In a survey of designees, the majority of program participants reported a corresponding 10–40 percent increase in income as a result of their MICEP designation.

==Derivative programs==
MICEP was the first such accreditation program for aviation educators. The program's underlying principles coupled with its success have been the model for at least two other similar programs. The Soaring Society of America (SSA), for example, instituted a Master Instructor Cross-Country Program "in response to member demands for better access to cross country instruction". A program offered by the National Association of Flight Instructors (NAFI) draws heavily on MICEP's original concepts, formatting, and in many cases, even its wording.
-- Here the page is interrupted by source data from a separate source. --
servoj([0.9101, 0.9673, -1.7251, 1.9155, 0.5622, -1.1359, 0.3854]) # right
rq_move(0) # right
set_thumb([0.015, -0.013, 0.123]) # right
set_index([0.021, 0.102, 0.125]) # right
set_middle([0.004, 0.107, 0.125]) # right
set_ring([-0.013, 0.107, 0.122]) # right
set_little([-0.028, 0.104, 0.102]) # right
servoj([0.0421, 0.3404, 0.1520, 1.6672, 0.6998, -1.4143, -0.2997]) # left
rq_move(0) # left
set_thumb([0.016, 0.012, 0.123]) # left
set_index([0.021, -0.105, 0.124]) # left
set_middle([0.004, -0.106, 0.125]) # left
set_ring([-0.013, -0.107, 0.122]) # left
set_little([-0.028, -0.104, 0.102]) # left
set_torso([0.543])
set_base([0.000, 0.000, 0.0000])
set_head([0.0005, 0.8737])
In contrast to the derivatives, membership in a particular organization is not a prerequisite to apply for a MICEP designation.

==History==
In 1995, longtime aviation educators JoAnn and Sandy Hill initiated research, development, and vetting of the Master Instructor Continuing Education Program. At the time, the Hills were also serving as volunteer board members with NAFI.

MICEP was launched in 1997 through NAFI, allegedly under a non-exclusive, royalty-free, implied license with the Hills. Under a separate agreement, the Hills received a portion of application fees collected by NAFI as nominal compensation for administering the program as well as reimbursement of administrative costs.

Since its debut in 1997, the Hills had continuously administered, improved, and expanded MICEP. In early 2009, the Hills severed their ties and terminated the implied license with NAFI. The Hills then formed Master Instructors LLC to provide the "autonomy and independence to ensure the continued development and integrity of the Master Instructor Program".

After failed attempts to get NAFI to cease its alleged continued misappropriation of the Hills' intellectual property, a copyright infringement lawsuit was filed against that organization.

A year after filing the copyright infringement lawsuit, the Hills agreed to dismiss the case in 2010, citing among other things that they felt "vindicated by the response of the marketplace to our program. Moreover, events of the last year have simply rendered many of our concerns irrelevant to the continued prosecution of our case."

MICEP transitioned in 2013 to an Internet-based application and review process automated using Fluidreview's online application management system. The program's web presence was enhanced with an overhaul of its web and social media sites.